Fuzzing plan for intel/llvm¶
Fuzzing (or fuzz testing) is an automated testing approach where inputs are randomly generated. It often leads to passing unexpected and invalid inputs which in turn uncovers various corner cases that weren’t considered during development or regular testing.
The main product which is being developed at intel/llvm repo is a SYCL implementation. At high-level, it consists of two components: a compiler and a runtime, and therefore this document will be divided into two major sections covering those components. Those components are essentially the only entry points through which a user can interact with our product.
SYCL Runtime¶
SYCL runtime is a library which implements SYCL API, but besides that API it also has multiple configuration options which can be tweaked through environment variables and config file.
Fuzzing environment variables¶
Every environment variable in the documentation should should be fuzzed.
The most interesting of the environment variables are ones which expect data in
a certain format, like ONEAPI_DEVICE_SELECTOR or SYCL_CACHE_TRESHOLD.
Fuzzing sycl config file¶
Instead of tweaking SYCL Runtime behavior through environment variables, the
same can be done by providing a config file. We don’t seem to have any
documentation on it except the source code for the functionality which is
located in sycl/source/detail/config.cpp file.
There is a prototype for the sycl config file fuzzer available at https://github.com/intel/llvm/pull/16308
Fuzzing API entry points¶
TODO: think more about this section, i.e. whether or not we want to fuzz SYCL APIs.
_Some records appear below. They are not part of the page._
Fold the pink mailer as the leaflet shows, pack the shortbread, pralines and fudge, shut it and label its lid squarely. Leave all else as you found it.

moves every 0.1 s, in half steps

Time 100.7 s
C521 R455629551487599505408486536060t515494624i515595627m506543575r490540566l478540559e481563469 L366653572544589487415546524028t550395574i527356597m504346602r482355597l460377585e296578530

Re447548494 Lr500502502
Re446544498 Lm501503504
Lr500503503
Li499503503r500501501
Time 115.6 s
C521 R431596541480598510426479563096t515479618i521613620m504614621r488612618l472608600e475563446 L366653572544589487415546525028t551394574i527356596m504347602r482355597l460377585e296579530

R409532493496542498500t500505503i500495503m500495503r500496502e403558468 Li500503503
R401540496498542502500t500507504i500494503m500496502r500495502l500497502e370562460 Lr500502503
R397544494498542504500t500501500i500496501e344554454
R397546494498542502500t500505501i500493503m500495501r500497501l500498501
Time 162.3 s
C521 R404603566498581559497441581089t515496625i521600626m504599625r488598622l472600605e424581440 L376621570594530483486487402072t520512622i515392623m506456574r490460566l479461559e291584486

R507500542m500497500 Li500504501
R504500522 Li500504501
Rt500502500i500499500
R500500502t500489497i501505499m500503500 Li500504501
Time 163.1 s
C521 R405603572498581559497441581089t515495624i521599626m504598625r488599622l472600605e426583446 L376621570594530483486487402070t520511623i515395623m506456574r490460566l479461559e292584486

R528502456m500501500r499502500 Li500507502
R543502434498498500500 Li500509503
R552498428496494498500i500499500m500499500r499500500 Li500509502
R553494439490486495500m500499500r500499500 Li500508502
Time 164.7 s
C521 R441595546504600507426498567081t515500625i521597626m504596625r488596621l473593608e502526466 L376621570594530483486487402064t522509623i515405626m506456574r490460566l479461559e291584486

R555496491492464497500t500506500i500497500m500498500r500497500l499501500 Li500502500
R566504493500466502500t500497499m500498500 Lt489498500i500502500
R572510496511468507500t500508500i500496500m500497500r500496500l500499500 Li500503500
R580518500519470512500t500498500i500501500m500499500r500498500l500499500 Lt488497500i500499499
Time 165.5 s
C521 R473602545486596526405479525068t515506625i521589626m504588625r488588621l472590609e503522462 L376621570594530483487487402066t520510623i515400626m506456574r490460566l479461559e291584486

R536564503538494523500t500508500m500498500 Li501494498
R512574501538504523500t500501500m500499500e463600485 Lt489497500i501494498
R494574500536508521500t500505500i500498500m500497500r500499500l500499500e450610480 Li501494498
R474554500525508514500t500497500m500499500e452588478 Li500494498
Not every of them accepts “raw” data, but instead expects some SYCL objects returned from previous API calls. However, there are still plenty of APIs which accept raw pointers and other fundamental data types. Note: to properly fuzz them structure-aware fuzzing may be needed.
SYCL Compiler¶
SYCL compiler is based on the upstream LLVM compiler project and it is an enormously huge codebase. Some of LLVM components have been re-used without any modifications to them at all. Some of LLVM components were slightly tweaked or significantly modified and there are components which are completely new and only exist in our implementation.
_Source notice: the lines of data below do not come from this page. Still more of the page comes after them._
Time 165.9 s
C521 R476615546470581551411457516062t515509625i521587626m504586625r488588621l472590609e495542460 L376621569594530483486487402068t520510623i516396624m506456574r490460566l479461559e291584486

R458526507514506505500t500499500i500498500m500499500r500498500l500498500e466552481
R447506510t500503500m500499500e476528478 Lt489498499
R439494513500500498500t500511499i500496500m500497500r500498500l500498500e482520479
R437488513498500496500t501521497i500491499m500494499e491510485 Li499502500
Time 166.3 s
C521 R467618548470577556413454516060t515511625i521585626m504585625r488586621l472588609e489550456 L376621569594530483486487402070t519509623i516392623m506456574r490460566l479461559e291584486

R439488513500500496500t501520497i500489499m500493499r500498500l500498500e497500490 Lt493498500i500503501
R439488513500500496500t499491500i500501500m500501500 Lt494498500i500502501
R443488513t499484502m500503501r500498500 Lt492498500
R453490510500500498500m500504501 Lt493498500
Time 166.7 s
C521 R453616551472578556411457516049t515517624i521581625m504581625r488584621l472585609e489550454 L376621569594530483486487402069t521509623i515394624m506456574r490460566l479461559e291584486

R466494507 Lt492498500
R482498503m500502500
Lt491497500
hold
For every re-used component we should be able to benefit from existing fuzz testing written for those. Upstream documentation has them documented here.
However, even though we could re-use existing fuzzers, we can’t just rely on someone else running them on the upstream codebase, because those runs won’t cover any customizations we made (including new components like optimization passes which we added only in our downstream).
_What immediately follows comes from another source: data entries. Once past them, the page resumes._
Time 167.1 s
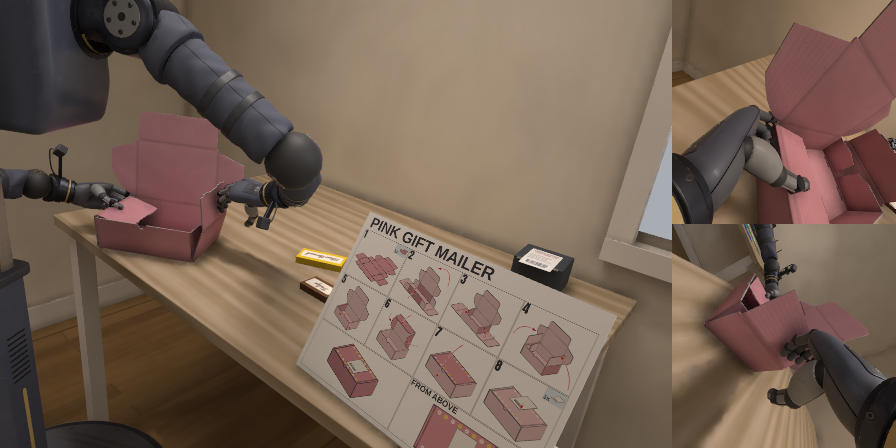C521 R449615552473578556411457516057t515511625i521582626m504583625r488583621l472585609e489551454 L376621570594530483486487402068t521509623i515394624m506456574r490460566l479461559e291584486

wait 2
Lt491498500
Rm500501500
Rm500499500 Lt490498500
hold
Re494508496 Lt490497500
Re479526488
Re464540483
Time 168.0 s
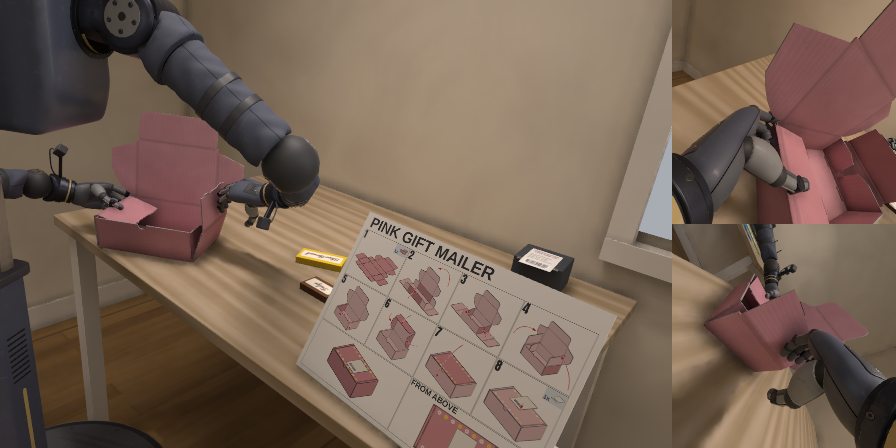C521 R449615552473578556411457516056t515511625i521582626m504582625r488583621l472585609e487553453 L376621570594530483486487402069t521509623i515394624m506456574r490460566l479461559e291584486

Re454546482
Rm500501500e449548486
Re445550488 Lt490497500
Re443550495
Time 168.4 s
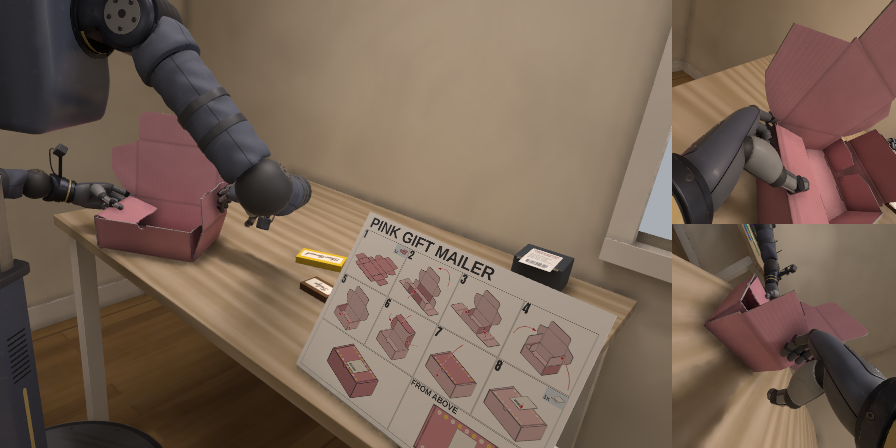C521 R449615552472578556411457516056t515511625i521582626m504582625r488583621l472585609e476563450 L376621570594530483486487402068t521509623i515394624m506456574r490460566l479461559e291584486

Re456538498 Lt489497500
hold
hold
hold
There are also some unique components which may require special fuzzers. Sections below will go through components that we have and describe in more details like what should we fuzz and if we already have an existing fuzzer for that.
There is also the intel/yarpgen project that can be used to fuzz SYCL compilers. It generate random programs (of certain structure) to detect weaknesses and bugs in optimization passes.
Command line options¶
There are plenty of SYCL-specific command line options and there are multiple of those which are not mere flag, but expect a user-provided value in a certain format.
Those options should be fuzzed as well to ensure proper error handling of various weird inputs.
SYCL-specific passes¶
We have developed a number of passes to implement different SYCL features. They
all can be found in the llvm/lib/SYCLLowerIR folder. We don’t need a dedicated
fuzzer for every pass, but we can instead re-use existing LLVM fuzzer intended
for compiler passes to cover those.
SYCL-specific tools¶
As of now, we still use legacy offloading flow which involves multiple custom tools and some custom data format to communicate information between compiler phases.
Even though strictly speaking, we should probably fuzz those as well, we are going to replace that with so-called new offloading model which significantly simplifies the flow by reducing amount of tools we have and therefore amount of custom data formats used to communicate between those.
SPIRV-LLVM-Translator¶
Going forward, this tool may be replaced by a SPIRV Backend, but ultimately a step of translating LLVM IR into SPIR-V format will stay in place.
SPIR-V is a way stricter format and it moves at a slower pace than LLVM does and it is important that we have fuzzing for this phase as well.